Selective extraction of nickel and cobalt from disseminated sulfide flotation cleaner tailings using alkaline glycine-ammonia leaching solutions

Abstract

Millions of tons of nickel-bearing tailings, derived from disseminated sulfide resources, has been or are being dumped as waste and the recovery of metals from these tailings is insignificant. There are no economic hydrometallurgical processes to recover valuable metals from such wastes due to their low metal recovery, their alkaline high-magnesium mineralisation, and high reagent requirement. This study presents a novel alkaline process of glycine leaching to extract nickel and cobalt from such tailings. The outcomes of the experimental tests of using an alkaline glycine-based lixiviant system to extract nickel and cobalt from a float tailing material containing 0.79 % Ni and 0.02 % Co respectively are presented in this study. A comparison between using ammonia and sodium hydroxide as pH modifiers was conducted and the leaching performance of glycine-ammonia has been found to be superior based on both metal extractions and leaching kinetics. The use of resin-in-leach (RIL) to recover Ni and Co from glycine-ammonia leaching solution enhanced Ni extraction by ∼ 10 %. Grinding of the float tailing sample to a P80 of 15 µm enhanced both Ni and Co extraction by 10–15 %. Increasing the temperature to 45 °C considerably enhanced the metal leaching at which the highest Ni and Co extractions were achieved at 88 % and 90 %, respectively.
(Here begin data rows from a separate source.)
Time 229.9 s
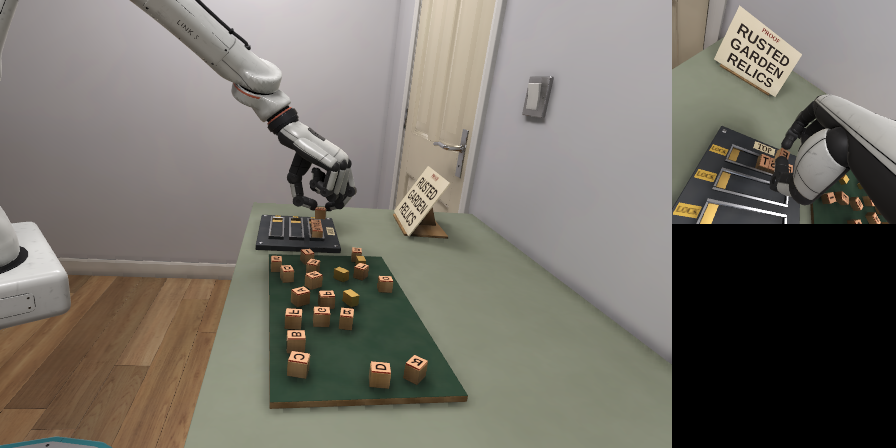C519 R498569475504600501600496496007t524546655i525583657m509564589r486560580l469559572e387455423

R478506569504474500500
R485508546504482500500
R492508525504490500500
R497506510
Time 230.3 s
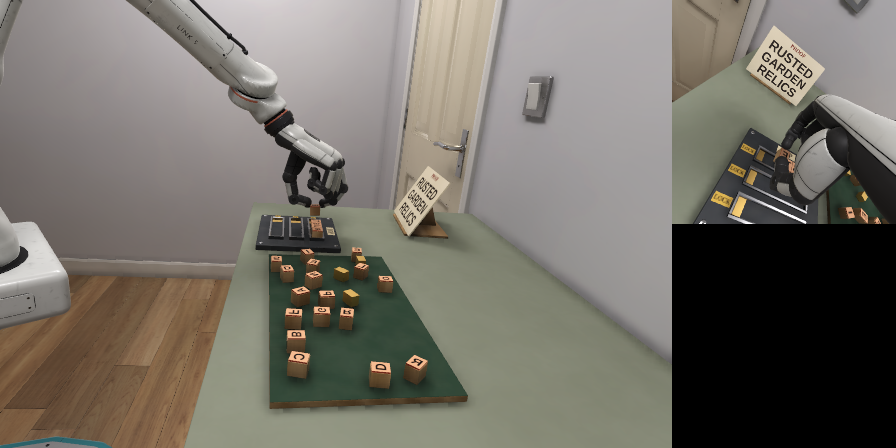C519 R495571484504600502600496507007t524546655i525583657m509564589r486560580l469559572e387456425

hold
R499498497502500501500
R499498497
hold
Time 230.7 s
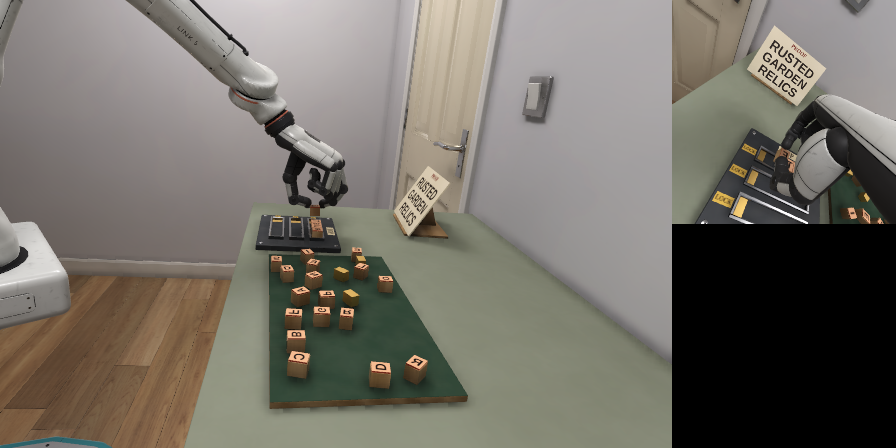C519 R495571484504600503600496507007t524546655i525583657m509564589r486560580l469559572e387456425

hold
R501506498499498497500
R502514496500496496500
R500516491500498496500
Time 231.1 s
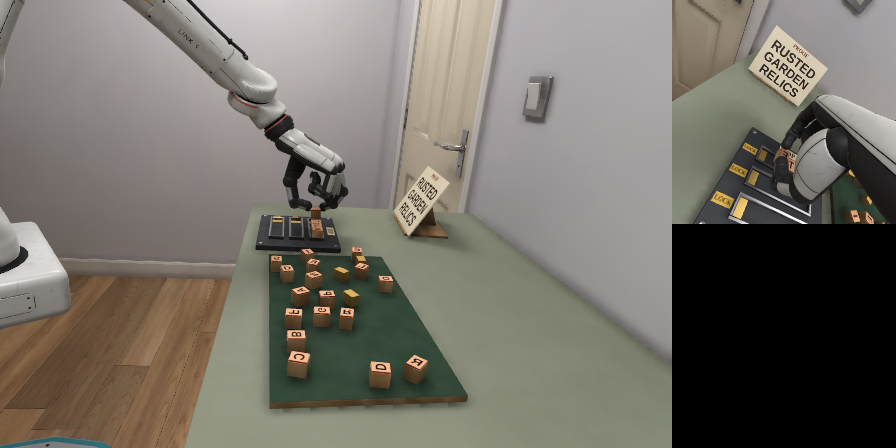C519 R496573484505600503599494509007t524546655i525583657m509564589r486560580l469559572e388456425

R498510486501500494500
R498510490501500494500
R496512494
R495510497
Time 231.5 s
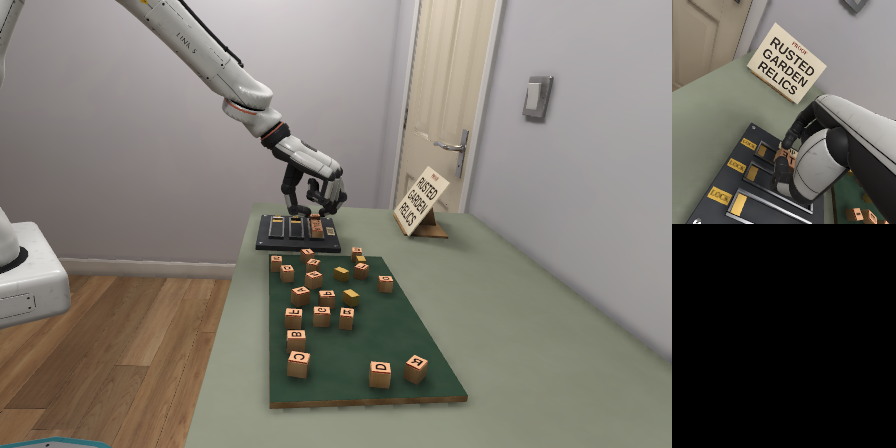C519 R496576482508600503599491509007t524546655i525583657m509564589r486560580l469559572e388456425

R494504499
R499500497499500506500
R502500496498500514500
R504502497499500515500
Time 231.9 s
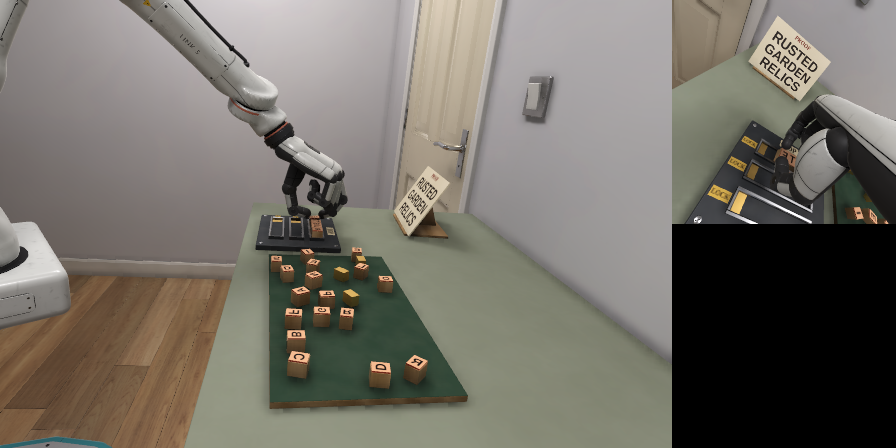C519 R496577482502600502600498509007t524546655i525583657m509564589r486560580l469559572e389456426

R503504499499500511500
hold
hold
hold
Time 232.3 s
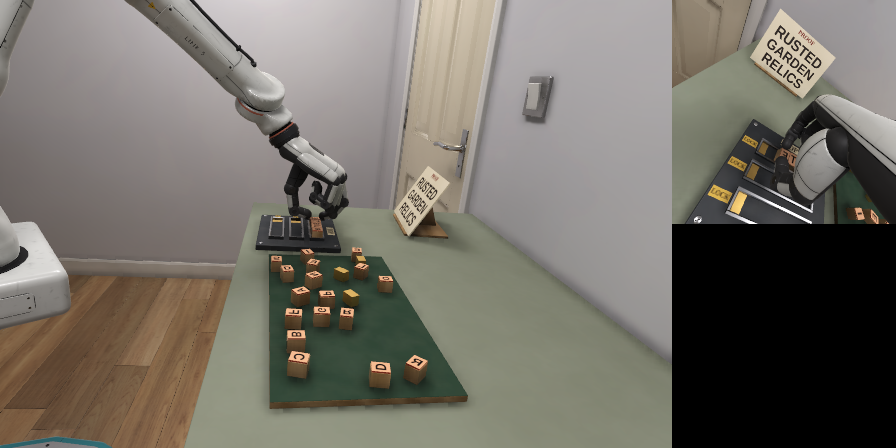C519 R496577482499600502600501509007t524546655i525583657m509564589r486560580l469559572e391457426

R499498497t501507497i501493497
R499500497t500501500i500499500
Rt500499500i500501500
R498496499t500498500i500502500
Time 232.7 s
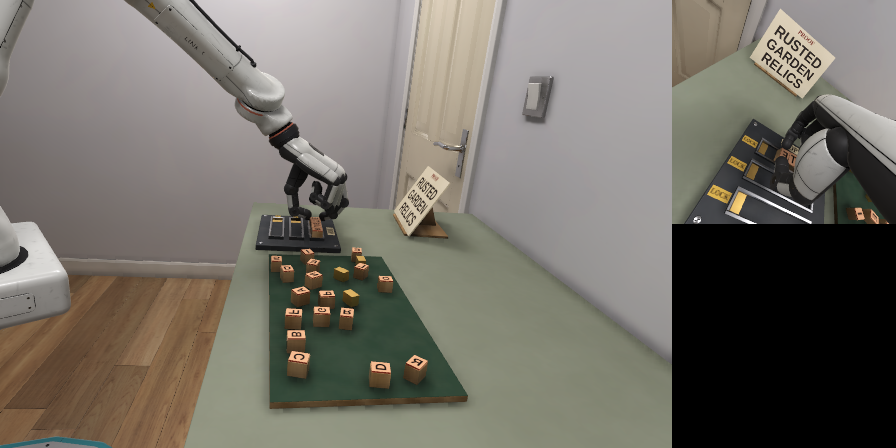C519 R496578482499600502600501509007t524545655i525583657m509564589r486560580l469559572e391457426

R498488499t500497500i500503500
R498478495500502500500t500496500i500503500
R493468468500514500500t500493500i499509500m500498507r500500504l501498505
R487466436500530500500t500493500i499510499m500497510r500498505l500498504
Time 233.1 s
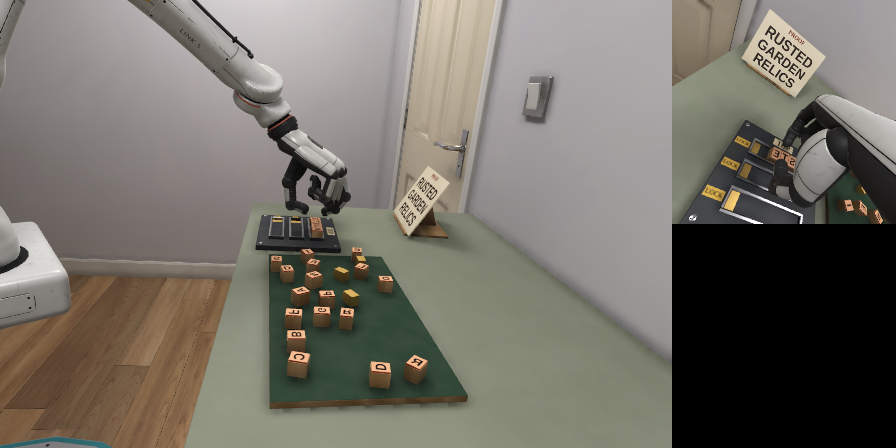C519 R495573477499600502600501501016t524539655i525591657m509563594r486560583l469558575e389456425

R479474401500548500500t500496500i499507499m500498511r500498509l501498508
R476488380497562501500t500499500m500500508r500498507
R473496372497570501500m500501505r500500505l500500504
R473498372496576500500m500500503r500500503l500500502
Controlling dissolved oxygen (DO) levels during the leaching significantly increased the leaching kinetics and decreased the leaching time from 48 to 24 h. QEMSCAN analysis confirmed the selectivity of the alkaline glycine-based system to leach Ni, Co and Cu over impurities such as Fe, Mn and Mg. Two conceptual block diagram flowsheets were proposed for Ni and Co extraction from the float tailings using an alkaline glycine-based leaching process, where the Ni in the original ore is mineralised in an ultramafic, highly disseminated form of pentlandite in a magnesium-rich alkaline gangue matrix.